80/20 Rule in

Data Science


The 80/20 rule, also known as the Pareto principle, is a widely-used rule of thumb in data science. It states that roughly 80% of the effects come from 20% of the causes. This means that in any given situation, a small number of factors are likely to be responsible for the majority of the outcomes.

One example of the 80/20 rule in data science is in the field of predictive modeling. When building a predictive model, it is common to find that a small number of features (20%) are responsible for the majority of the predictive power (80%) of the model. This means that it is often not necessary to use all available features to build an effective model, and that a more parsimonious model with only the most important features can often be just as effective.

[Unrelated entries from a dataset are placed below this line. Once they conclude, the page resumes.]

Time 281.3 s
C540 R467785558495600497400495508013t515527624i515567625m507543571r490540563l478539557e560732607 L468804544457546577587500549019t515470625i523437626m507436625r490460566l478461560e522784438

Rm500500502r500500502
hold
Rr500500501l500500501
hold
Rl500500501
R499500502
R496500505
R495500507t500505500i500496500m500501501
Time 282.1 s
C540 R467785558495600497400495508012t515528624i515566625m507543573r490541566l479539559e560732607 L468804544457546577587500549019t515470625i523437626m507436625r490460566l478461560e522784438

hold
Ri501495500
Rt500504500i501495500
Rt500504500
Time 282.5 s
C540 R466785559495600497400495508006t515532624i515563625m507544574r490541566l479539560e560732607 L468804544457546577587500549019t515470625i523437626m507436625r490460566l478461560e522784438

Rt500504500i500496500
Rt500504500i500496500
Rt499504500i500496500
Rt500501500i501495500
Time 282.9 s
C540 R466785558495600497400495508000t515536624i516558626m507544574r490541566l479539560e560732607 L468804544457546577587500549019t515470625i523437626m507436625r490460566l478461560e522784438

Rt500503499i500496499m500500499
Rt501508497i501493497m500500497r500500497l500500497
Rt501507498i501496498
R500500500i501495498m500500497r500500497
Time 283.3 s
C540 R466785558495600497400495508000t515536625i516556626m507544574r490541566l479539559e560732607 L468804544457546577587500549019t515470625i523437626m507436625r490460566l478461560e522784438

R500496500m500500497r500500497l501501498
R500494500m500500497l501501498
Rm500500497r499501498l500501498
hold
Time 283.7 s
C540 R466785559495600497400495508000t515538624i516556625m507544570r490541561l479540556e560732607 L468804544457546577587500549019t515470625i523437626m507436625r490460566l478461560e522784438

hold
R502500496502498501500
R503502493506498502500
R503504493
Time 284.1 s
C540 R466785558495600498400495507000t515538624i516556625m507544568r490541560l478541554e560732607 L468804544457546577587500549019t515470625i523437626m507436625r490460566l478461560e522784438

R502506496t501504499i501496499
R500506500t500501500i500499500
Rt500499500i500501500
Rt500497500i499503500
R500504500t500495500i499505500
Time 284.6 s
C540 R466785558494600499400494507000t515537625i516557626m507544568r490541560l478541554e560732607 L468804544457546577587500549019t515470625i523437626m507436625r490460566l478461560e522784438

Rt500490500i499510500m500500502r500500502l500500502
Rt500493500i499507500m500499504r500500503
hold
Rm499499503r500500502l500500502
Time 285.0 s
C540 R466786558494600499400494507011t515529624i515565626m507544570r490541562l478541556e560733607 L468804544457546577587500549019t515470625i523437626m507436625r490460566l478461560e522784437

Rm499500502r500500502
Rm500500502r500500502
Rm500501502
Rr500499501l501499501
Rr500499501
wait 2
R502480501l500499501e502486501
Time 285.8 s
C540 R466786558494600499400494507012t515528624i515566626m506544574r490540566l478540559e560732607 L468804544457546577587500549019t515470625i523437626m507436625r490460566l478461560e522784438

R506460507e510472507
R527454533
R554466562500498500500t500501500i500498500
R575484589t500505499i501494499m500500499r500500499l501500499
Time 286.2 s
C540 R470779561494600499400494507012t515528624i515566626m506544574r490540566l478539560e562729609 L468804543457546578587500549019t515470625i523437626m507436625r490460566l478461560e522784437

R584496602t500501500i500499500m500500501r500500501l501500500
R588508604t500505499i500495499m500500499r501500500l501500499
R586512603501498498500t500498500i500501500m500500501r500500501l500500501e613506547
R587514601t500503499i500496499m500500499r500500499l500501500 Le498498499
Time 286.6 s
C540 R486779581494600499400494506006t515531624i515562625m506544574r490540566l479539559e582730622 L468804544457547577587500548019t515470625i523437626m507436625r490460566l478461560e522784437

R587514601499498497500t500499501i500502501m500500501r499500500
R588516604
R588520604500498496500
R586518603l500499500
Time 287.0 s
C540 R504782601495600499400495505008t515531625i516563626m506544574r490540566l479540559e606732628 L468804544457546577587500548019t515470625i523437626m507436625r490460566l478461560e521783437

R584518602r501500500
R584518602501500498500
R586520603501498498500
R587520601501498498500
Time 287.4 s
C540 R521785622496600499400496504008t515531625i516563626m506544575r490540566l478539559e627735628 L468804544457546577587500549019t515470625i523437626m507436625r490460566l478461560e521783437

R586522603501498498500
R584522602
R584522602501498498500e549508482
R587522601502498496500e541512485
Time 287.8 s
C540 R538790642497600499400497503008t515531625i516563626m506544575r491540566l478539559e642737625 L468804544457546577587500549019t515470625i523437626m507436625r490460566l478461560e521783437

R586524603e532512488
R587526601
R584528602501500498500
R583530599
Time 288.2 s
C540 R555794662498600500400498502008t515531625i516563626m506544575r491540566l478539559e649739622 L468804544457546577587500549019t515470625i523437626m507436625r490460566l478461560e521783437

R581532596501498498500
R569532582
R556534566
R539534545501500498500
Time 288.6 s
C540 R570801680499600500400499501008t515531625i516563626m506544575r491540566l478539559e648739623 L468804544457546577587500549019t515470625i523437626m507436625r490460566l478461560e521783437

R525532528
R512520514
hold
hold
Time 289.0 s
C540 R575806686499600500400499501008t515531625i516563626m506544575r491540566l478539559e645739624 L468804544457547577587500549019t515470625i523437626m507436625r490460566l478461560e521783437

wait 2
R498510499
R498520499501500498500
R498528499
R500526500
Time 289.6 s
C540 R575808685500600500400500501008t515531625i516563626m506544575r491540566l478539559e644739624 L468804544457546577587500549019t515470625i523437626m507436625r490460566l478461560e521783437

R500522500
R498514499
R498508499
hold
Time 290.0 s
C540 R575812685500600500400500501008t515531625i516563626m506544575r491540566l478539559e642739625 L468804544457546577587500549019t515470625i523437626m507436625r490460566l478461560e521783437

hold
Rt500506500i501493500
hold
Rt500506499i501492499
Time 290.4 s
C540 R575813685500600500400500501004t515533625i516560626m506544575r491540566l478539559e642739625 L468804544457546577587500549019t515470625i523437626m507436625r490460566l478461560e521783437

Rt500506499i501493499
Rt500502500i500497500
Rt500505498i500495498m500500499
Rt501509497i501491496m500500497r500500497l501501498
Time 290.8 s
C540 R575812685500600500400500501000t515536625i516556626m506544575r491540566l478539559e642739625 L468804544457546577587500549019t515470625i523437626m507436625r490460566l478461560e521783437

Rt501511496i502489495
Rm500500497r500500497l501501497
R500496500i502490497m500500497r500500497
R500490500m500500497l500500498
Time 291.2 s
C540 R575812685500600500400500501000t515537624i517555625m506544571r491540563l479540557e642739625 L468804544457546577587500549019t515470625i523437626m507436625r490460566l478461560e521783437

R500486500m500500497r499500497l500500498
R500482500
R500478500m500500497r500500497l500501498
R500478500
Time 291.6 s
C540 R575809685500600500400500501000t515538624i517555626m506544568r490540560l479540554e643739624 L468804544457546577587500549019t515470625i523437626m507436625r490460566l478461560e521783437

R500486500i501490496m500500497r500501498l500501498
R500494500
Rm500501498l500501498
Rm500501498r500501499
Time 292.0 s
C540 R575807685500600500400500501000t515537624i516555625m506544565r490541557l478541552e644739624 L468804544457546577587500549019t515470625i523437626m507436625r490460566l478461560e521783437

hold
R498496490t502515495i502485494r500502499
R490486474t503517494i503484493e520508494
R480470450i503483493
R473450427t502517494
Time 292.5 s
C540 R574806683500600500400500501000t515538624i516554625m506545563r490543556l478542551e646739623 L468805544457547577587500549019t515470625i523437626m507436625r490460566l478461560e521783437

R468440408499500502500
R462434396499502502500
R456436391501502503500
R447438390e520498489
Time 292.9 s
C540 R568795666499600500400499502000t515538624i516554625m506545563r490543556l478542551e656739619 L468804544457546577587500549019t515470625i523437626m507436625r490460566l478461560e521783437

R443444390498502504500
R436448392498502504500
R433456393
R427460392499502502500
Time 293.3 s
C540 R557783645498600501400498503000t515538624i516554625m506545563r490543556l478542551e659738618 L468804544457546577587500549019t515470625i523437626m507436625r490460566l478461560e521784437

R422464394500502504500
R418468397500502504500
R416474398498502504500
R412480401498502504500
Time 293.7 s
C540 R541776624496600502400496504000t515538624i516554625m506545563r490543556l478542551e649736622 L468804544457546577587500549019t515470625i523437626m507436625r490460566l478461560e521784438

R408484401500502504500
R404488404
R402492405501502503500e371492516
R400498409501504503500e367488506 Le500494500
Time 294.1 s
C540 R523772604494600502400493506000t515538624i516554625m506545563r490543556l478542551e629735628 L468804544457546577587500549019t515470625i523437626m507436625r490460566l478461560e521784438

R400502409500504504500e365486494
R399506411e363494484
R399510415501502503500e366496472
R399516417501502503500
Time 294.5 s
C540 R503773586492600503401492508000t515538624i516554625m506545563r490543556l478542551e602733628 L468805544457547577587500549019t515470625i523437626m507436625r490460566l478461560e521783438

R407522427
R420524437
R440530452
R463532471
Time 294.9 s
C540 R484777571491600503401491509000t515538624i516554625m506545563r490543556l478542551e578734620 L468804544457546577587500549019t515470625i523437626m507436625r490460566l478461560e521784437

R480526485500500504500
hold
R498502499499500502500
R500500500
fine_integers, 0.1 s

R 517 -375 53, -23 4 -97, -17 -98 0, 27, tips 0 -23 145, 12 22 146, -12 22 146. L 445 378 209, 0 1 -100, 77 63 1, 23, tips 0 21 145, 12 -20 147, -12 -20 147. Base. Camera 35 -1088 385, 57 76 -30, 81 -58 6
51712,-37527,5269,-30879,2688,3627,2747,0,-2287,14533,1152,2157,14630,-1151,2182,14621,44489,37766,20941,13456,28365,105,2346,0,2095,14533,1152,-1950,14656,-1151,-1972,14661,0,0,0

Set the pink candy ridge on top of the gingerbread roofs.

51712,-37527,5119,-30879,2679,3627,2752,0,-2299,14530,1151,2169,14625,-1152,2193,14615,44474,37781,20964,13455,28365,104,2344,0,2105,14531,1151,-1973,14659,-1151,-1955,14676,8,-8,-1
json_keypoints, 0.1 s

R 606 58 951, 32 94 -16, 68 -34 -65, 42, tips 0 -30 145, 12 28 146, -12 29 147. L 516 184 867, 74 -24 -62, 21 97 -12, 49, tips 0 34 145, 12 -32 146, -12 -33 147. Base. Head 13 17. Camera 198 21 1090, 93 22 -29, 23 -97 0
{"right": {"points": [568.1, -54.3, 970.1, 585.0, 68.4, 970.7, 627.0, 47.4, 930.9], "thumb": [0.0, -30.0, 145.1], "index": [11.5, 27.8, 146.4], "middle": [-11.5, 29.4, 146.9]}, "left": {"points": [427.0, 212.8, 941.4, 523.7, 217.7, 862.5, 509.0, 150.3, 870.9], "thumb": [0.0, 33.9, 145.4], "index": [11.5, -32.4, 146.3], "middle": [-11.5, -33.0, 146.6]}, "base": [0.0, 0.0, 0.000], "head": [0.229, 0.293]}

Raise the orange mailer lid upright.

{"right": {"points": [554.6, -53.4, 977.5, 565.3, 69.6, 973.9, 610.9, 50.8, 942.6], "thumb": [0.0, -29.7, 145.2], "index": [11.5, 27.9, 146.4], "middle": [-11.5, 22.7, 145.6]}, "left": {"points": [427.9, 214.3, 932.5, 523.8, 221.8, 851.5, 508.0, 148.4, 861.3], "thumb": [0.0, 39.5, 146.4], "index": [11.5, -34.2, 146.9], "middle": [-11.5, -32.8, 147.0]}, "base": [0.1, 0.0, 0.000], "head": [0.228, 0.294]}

Another example of the 80/20 rule in data science is in the analysis of customer data. In many cases, it is found that a small percentage of customers (20%) account for the majority of a company’s revenue (80%). This means that it is often more effective for a company to focus its marketing efforts on retaining and expanding business with these high-value customers, rather than trying to attract new customers.

Additional examples:

  1. In a dataset of customer purchases, 80% of the revenue is generated by 20% of the customers.
  2. In a dataset of web traffic, 80% of the pageviews come from 20% of the pages on the website.
  3. In a dataset of employee performance, 80% of the productivity is contributed by 20% of the employees.
  4. In a dataset of customer feedback, 80% of the complaints are related to 20% of the products.
  5. In a dataset of social media followers, 80% of the engagement is generated by 20% of the followers.

Overall, the 80/20 rule is a useful heuristic in data science that can help researchers and analysts identify the most important factors in a given situation, and focus their efforts on those factors in order to achieve the greatest impact.